"I’m talking to this guy and it’s really obvious that he’s super into me. I like him, but I don’t know if I like him THAT much. Is it mean if I keep moving forward with him? I’m worried that we would get into a relationship and I realize that I don’t actually like him that much, and that would hurt us both. What do I do?!?" - Anonymous
Hello love! It is rare that I get the opportunity to reject someone, but something similiarish happened to me recently. Because I go to an all girls school, I feel like having any type of guy friend is a good thing. Also lets be real here, it’s flattering to know someone likes you and it is extremely tempting to lead them on. But, there's a point of escalation and consistency where you can't just be ‘friends’ with someone. Now the question was a bit inconspicuous about how well you guys know each other so I’ll take it two routes.
Answer 1: Online relationship - For the guy who might be a snap h**, goes to a different school, or won’t be hard to avoid for the rest of your life.

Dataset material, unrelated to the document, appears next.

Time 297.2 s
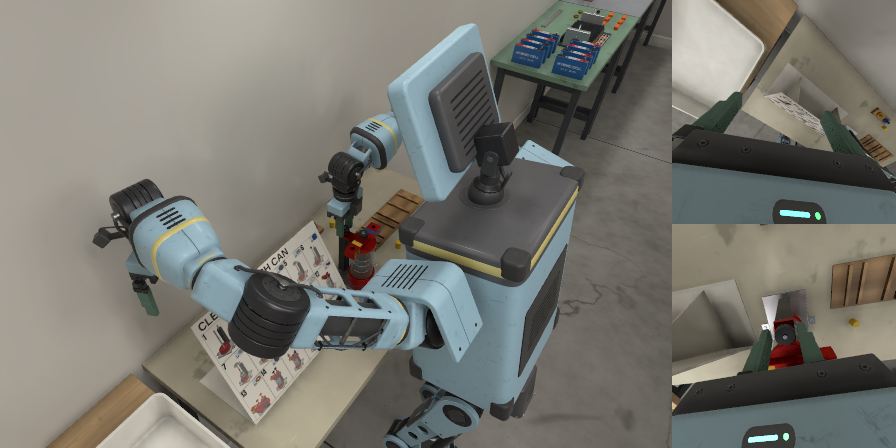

It seems like you have blatantly stated you find each other attractive, then there's inside jokes, trust, loyalty, and some sort of defining relationship that follows. While this might seem ‘mean’ I would honestly just ease off a bit and he’ll get the memo… wall pics, left on delivered, and avoid conversation. But maybe you're still not sure if you like him and the attention is really nice. Because you two have only really had the opportunity to talk with each other online (btw that’s not really knowing someone for who they are in person) then hang on a little bit longer and try to have live conversations via Facetime or in person.
Answer 2: This is for the guy who goes to your school, you have mutuals with, or you might actually still want to stay friends with in the future.
If you feel like you have a strong sense of who he is, and after giving him a fair shake, you can confidently say ‘I’m just not THAT into you’ then you have to be straight up with him. Get to the point and say “I just want to be honest with you, I’ve really liked getting to know you but….. I’m not looking for a relationship right now, I need to focus on myself right now, my parents are strict with Covid, I’m not the girl for you, you’re like a brother to me and I wouldn’t want to ruin that, I don’t feel a romantic spark, I don’t want to mislead you, I don’t feel the chemistry”. As much as you might hope the relationship will persist through this rejection, it probably won’t and things between you two will be awkward for a while. At the end of the day, you can’t control your feelings and it's better to pull out of whatever you guys have going on sooner rather than later so you both don’t get hurt.